Lawmakers also want to make changes to the $833.5 million tax plan enacted two years ago.
In this opening week, Secretary of State Dean Heller will deliver three initiative petitions dealing with allowing Nevadans to possess one ounce of marijuana and two of them competing plans to limit smoking in public buildings.
The Legislature has 40 days to act on them or they will be on the statewide ballot in 2006 for the voters to approve or reject.
Heller will officially open the Assembly at noon and then give way after the House elects Perkins as its speaker. Lt. Gov. Lorraine Hunt presides over the Senate.
Democrats control the Assembly 26-16 while Republicans are in charge of the Senate 12-9.
Each lawmaker will be paid a $130 per day salary for the first 60 days of the session. Each is also paid $91 per diem, each day, for the entire session. Each lawmaker also is allowed $2,800 for telephone expenses and $60 for postage. They receive free stationary as well. . They also have a travel allowance of $6,800 to permit their return home on weekends.

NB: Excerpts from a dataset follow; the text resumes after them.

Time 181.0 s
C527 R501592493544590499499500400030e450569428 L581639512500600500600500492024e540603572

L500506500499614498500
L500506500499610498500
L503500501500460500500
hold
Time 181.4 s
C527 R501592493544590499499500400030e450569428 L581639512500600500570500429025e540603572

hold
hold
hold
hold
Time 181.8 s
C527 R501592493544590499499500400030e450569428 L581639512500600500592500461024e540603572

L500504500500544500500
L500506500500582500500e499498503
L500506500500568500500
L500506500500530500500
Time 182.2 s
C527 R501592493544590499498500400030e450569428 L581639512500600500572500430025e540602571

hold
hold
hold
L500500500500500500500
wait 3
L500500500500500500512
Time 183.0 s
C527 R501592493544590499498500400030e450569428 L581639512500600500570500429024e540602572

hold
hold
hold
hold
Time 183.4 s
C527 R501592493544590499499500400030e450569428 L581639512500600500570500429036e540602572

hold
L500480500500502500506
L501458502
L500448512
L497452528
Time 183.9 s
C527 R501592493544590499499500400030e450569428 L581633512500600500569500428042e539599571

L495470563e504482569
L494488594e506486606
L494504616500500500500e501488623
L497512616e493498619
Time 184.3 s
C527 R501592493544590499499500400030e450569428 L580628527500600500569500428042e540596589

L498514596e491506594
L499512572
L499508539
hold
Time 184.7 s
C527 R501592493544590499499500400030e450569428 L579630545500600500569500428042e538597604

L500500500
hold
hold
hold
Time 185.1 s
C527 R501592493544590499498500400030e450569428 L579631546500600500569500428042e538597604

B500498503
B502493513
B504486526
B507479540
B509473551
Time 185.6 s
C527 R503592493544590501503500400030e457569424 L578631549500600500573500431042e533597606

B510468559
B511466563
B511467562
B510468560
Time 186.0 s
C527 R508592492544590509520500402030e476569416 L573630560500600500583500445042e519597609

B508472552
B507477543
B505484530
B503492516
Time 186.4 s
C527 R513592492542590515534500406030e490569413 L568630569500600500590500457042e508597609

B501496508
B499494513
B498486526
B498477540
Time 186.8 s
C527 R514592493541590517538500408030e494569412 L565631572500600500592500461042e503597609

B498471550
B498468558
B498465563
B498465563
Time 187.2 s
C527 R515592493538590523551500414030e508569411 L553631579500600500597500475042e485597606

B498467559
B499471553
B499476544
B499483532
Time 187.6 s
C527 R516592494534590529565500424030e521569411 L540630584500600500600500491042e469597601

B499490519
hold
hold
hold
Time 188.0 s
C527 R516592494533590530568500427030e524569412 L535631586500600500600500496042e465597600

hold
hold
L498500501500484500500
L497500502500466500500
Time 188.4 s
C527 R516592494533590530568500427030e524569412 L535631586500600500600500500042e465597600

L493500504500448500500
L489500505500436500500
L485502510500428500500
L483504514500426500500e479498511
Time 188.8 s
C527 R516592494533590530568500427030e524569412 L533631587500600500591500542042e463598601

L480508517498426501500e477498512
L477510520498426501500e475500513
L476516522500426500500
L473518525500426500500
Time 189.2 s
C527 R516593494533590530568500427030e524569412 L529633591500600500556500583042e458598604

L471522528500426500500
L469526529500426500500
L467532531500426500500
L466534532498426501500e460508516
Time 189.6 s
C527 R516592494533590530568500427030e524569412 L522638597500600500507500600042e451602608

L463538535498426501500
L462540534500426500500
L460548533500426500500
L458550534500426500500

Out of that $6,800, the legislators from outside the area can use up to $600 a month to pay for lodging, says Lorne Malkiewich, director of the Legislative Counsel Bureau.
Those in leadership and committee chairmen and chairwomen each receive an additional $900 for the session.
There are 10 freshmen in the Assembly and three in the Senate. Sen. Bob Beers, R-Las Vegas, moved from the Assembly to the Senate. Assembly members Bonnie Parnell, D-Carson City, and Debbie Smith, D-Sparks, served previously in the Assembly but were not at the 2003 session.
An estimated 260 extra staff have been added for the session including secretaries, janitors and security. The attaches came on board in early January for training.
This is the last session for Guinn whose term ends in January 2007, and though Perkins and Titus have already announced that they want to succeed Guinn, a Republican, Democrats say that competition won't create any problems.
Buckley said Perkins and Titus are good leaders and "their gubernatorial aspirations will not create acrimony." She said she and the other Democrats "are not going to fight among ourselves."